Show that $\lim_{x\to\infty}x^\frac{m}{m+1}(x^\frac{1}{m+1} - (x-1)^\frac{1}{m+1}) = \frac{1}{m+1}$ using the Mean Value Theorem with m and x being whole numbers, for x greater or equal to 1 and m greater or equal to 0. My work so far:
We define $f(x) := x^\frac{1}{m+1}$. From the MVT it follows that there exists an $x_0$ between a and b (with b > a) such that: $$\frac{f(b)-f(a)}{b-a} = f'(x_0)$$
From choosing $b = x$ and $a = x - 1$ it follows that:
$$x^\frac{1}{m+1} - (x-1)^\frac{1}{m+1} = \frac{1}{(m+1)x_0^\frac{m}{m+1}}$$
Multiplication with $x^\frac{m}{m+1}$ results in:
$$x^\frac{m}{m+1}(x^\frac{1}{m+1} - (x-1)^\frac{1}{m+1}) = \frac{x^\frac{m}{m+1}}{(m+1)x_0^\frac{m}{m+1}}$$
I intuitively want to take the limit to infinity of the left-hand side, but I can't justify why the $x$ and $x_0$ terms will cancel-out. I'd also to be happy to hear of any methods that don't use the MVT.

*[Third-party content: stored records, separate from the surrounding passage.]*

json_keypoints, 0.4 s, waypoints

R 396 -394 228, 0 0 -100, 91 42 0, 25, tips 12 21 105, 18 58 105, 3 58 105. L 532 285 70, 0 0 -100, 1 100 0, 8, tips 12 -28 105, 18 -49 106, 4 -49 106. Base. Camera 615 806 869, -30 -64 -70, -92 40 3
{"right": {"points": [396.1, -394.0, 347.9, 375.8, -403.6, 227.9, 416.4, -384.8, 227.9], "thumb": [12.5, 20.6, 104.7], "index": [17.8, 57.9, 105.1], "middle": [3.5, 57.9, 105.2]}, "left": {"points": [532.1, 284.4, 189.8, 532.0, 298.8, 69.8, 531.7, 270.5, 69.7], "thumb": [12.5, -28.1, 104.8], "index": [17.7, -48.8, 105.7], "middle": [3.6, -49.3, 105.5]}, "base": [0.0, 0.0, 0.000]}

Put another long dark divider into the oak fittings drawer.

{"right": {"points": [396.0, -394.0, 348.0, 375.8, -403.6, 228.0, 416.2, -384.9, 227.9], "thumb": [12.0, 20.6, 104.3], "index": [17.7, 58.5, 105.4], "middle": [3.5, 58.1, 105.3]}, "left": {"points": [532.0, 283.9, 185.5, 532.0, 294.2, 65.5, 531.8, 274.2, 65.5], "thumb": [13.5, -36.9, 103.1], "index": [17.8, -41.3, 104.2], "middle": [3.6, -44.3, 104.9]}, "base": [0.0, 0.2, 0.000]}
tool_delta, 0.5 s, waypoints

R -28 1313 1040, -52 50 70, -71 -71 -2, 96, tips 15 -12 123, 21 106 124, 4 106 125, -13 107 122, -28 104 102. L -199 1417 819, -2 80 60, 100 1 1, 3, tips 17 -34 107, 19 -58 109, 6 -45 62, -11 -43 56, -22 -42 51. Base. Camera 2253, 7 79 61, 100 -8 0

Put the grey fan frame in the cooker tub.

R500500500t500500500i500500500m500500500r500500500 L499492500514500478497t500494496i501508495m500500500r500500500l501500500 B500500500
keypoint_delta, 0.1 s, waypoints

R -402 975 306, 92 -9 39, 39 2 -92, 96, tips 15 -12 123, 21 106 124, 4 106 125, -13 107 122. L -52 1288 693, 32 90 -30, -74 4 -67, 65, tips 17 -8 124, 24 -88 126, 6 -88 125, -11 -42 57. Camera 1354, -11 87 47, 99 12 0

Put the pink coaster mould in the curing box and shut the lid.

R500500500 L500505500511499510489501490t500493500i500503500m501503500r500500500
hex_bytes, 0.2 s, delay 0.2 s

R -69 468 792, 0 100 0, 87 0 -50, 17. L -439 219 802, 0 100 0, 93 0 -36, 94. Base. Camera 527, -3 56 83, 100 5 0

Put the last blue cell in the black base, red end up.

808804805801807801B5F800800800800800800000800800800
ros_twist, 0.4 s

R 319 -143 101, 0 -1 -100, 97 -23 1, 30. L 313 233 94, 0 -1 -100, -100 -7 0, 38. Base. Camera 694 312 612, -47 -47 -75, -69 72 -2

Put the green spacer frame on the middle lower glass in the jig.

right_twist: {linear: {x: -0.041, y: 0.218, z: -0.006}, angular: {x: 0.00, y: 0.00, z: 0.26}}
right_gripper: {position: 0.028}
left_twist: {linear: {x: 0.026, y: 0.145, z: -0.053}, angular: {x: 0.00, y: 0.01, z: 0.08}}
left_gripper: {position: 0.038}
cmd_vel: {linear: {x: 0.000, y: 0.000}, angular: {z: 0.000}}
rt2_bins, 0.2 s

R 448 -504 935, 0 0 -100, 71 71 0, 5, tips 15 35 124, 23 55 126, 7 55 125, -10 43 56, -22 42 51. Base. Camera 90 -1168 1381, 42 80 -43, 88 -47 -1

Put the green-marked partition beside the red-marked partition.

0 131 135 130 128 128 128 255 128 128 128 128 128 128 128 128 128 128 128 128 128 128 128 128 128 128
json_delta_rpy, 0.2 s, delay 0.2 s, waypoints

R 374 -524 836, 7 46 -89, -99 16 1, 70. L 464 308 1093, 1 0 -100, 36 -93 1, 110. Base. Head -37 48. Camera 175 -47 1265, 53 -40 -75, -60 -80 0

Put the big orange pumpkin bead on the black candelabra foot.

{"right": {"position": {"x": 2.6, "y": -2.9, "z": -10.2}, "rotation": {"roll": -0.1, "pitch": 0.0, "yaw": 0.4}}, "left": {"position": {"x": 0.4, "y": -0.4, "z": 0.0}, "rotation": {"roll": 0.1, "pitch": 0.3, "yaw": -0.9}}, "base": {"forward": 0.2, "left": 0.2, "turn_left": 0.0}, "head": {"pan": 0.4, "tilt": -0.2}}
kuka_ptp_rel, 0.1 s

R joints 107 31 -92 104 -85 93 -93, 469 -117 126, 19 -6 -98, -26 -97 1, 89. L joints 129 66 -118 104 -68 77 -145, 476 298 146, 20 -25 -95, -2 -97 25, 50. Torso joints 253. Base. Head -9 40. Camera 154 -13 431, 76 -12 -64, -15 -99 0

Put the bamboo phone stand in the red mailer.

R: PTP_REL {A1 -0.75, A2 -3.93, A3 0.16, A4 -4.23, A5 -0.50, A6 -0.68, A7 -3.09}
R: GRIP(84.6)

When $x\to \infty$ since $x-1<x_0<x$ we also have that $x_0 \to \infty$ and
$$x-1<x_0<x \iff \frac{x-1}x<\frac{x_0}x<1$$
then by squeeze theorem $\frac{x_0}x\to 1$, thus
$$\frac{x^\frac{m}{m+1}}{(m+1)x_0^\frac{m}{m+1}}=\frac1{m+1} \left(\frac{x}{x_0}\right)^{\frac{m}{m+1}} \to\frac1{m+1}$$